Arrays contain multiple values of the same type. Definition:
{
  "id": 3001,
  "name": "interest_categories",
  "type": "array",
  "items": {
    "type": "string"
  },
  "description": "List of interest categories"
}
Properties:
  • items: Definition of the element type
Array of objects:
{
  "id": 3002,
  "name": "identifiers",
  "type": "array",
  "items": {
    "type": "object",
    "properties": {
      "type": { "type": "string" },
      "value": { "type": "string" }
    }
  }
}
Mapping examples:
-- From comma-separated string
SPLIT(interests, ',')

-- From JSON array
JSON_PARSE(json_array_col)

-- Building an array from multiple columns
ARRAY(email_sha256, phone_sha256)
Querying arrays:
-- Check if array contains a value
SELECT *
FROM narrative.rosetta_stone
WHERE ARRAY_CONTAINS(interest_categories, 'sports')

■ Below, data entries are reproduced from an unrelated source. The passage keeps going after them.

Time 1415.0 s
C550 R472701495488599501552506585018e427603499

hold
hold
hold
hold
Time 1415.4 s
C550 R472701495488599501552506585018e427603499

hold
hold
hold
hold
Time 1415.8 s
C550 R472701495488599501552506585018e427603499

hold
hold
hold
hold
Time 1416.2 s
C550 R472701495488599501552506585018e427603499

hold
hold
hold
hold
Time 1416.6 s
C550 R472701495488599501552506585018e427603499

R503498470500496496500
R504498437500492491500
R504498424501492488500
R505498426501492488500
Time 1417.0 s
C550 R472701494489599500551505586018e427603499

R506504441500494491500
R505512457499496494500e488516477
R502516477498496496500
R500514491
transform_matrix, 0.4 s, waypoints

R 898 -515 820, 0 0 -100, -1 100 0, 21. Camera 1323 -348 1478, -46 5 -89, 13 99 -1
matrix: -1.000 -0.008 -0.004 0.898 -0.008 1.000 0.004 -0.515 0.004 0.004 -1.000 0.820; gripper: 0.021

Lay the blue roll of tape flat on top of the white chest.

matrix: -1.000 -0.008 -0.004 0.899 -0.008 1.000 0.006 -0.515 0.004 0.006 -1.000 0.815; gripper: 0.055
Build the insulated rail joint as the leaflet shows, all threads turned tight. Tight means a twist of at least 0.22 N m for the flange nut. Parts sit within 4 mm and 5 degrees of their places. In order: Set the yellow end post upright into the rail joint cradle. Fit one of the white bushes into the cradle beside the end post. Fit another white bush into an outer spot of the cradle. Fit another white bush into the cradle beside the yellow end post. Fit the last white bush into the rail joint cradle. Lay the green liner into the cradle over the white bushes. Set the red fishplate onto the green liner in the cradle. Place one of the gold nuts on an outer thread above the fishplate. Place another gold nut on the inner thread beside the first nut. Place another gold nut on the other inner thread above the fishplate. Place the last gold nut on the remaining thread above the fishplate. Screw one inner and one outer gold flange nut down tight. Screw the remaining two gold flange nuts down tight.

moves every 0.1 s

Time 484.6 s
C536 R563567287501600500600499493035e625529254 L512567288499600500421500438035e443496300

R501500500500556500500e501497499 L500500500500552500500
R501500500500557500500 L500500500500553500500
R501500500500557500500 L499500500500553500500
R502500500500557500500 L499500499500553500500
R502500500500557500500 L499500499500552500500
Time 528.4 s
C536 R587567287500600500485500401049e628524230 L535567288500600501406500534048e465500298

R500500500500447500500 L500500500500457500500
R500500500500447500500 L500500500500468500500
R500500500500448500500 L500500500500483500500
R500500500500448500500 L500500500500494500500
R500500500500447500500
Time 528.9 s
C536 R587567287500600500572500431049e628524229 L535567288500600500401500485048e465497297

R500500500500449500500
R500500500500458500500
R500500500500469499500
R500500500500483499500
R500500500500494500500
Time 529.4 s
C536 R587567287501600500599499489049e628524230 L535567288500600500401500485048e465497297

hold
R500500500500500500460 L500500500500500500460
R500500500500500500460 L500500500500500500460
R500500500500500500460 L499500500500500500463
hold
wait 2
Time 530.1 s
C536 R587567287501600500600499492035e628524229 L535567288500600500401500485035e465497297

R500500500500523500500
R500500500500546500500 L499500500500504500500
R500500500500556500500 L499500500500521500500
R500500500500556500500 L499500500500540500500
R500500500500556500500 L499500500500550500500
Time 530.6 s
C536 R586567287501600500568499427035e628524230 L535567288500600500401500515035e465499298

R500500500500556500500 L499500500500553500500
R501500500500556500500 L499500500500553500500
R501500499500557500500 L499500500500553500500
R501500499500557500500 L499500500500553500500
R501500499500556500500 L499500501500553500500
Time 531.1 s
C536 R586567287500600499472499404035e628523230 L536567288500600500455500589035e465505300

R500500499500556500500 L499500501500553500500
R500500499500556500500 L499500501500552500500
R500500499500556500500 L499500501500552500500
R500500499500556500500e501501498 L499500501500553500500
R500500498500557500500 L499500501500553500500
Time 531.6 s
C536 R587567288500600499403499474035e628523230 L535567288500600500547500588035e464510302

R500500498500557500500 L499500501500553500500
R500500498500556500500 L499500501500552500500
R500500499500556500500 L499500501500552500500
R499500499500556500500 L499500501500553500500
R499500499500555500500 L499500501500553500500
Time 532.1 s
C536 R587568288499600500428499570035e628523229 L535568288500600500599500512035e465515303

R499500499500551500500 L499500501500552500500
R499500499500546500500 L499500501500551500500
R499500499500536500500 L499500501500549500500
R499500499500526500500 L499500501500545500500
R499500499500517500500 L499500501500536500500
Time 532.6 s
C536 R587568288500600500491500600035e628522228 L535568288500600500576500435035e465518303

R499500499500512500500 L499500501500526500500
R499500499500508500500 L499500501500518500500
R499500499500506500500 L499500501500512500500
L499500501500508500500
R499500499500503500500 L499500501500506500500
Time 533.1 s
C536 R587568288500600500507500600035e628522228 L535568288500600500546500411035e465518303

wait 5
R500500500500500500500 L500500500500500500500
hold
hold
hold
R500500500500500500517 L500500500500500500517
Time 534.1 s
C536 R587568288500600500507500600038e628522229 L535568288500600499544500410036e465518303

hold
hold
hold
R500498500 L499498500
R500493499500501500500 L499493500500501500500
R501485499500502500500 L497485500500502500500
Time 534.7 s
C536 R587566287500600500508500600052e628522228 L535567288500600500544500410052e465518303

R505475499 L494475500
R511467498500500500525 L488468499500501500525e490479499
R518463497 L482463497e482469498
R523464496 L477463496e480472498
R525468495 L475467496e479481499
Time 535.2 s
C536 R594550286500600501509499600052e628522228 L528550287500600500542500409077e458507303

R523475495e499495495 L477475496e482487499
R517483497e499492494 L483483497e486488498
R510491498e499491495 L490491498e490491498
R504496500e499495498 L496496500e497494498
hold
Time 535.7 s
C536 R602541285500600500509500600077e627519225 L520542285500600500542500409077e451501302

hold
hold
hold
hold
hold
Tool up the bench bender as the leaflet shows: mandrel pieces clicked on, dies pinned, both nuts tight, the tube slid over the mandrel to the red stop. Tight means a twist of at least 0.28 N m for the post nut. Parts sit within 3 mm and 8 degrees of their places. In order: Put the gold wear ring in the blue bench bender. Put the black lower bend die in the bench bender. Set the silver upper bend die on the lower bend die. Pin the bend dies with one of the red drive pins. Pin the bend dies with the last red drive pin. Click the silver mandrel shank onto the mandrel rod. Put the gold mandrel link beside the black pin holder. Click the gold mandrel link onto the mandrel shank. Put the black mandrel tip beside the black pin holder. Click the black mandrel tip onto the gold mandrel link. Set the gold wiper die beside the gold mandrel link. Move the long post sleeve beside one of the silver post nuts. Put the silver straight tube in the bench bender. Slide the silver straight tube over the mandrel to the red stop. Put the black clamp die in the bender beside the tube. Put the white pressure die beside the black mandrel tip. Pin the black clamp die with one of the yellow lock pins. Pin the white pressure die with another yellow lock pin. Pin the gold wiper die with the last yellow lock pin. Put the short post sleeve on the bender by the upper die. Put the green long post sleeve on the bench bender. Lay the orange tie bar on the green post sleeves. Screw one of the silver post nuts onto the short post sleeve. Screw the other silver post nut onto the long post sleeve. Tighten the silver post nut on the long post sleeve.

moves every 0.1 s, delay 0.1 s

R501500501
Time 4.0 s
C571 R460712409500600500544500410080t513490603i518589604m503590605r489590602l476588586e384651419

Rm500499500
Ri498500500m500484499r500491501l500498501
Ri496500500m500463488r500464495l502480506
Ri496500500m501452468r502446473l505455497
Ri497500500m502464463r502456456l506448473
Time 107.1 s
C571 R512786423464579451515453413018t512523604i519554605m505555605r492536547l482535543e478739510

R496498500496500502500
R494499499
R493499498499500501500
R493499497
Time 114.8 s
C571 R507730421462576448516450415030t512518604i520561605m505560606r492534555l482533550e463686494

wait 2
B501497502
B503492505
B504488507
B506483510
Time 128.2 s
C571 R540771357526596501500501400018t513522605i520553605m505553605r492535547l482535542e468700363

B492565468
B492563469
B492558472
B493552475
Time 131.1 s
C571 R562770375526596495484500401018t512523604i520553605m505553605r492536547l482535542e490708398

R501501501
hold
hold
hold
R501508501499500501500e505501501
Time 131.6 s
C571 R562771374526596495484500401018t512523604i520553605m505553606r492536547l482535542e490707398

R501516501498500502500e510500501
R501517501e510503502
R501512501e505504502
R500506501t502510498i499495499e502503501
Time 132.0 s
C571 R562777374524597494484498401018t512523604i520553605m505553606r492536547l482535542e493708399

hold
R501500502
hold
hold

-- Unnest array for row-level operations
SELECT
  id,
  interest
FROM narrative.rosetta_stone
CROSS JOIN UNNEST(interest_categories) AS t(interest)

Reference type

References link to other attribute definitions using their numeric ID. This enables reuse of standardized definitions. Definition:
{
  "id": 4001,
  "name": "purchase_event",
  "type": "object",
  "properties": {
    "timestamp": {
      "$ref": 1007
    },
    "user": {
      "$ref": 5001
    },
    "amount": {
      "type": "double"
    }
  },
  "required": ["timestamp", "user", "amount"]
}
Properties:
  • $ref: The numeric ID of the referenced attribute
Behavior:
  • The field inherits the full type definition of the referenced attribute
  • Validations from the referenced attribute apply
  • Changes to the referenced attribute automatically propagate
Use cases:
  • Reusing standardized definitions (like event_timestamp)
  • Ensuring consistency across attributes
  • Building complex schemas from well-defined components

Validation strings

Validations are specified as an array of strings. Common validation patterns:

String validations

ValidationDescriptionExample
min_length:NMinimum character count"min_length:1"
max_length:NMaximum character count"max_length:255"
pattern:REGEXRegex the value must match"pattern:^[a-z]+$"

Numeric validations

ValidationDescriptionExample
min:NMinimum value (inclusive)"min:0"
max:NMaximum value (inclusive)"max:100"

Examples

{
  "id": 5001,
  "name": "age",
  "type": "long",
  "validations": ["min:0", "max:150"]
}
{
  "id": 5002,
  "name": "country_code",
  "type": "string",
  "validations": ["min_length:2", "max_length:2", "pattern:^[A-Z]{2}$"]
}

Join key attributes

Primitive attributes can be marked as join keys using the is_join_key property:
{
  "id": 6001,
  "name": "email_sha256",
  "type": "string",
  "is_join_key": true,
  "description": "SHA-256 hash of email for identity matching"
}
Join key attributes are optimized for use in JOIN operations across datasets.